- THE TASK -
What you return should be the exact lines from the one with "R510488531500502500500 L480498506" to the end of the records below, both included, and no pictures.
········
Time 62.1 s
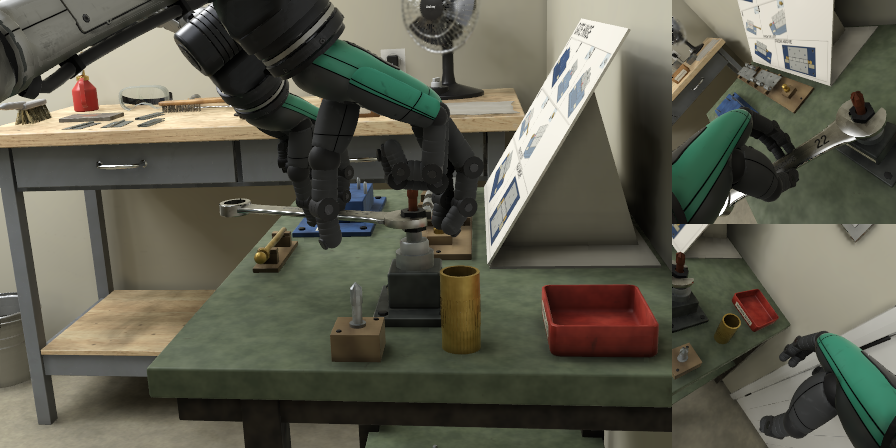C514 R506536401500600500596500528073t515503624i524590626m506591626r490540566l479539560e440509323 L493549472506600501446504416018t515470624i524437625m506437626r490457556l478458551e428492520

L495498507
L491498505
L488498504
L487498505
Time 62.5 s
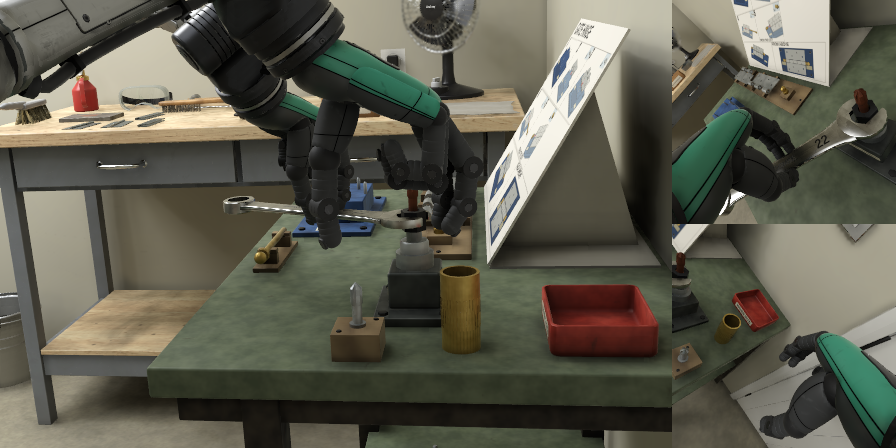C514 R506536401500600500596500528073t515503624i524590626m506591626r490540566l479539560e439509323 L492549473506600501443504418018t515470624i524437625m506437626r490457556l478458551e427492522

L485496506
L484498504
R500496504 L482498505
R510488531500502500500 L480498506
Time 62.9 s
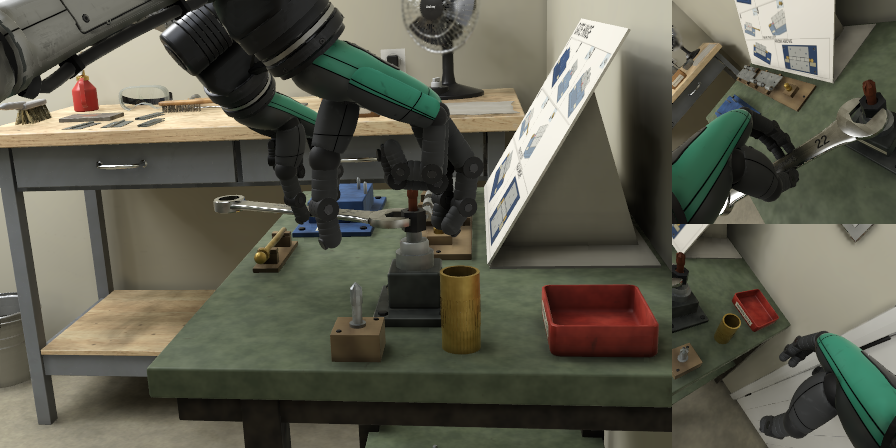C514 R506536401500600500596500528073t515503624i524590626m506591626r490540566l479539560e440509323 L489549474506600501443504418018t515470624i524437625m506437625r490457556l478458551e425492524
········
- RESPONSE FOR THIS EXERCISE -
R510488531500502500500 L480498506
Time 62.9 s
C514 R506536401500600500596500528073t515503624i524590626m506591626r490540566l479539560e440509323 L489549474506600501443504418018t515470624i524437625m506437625r490457556l478458551e425492524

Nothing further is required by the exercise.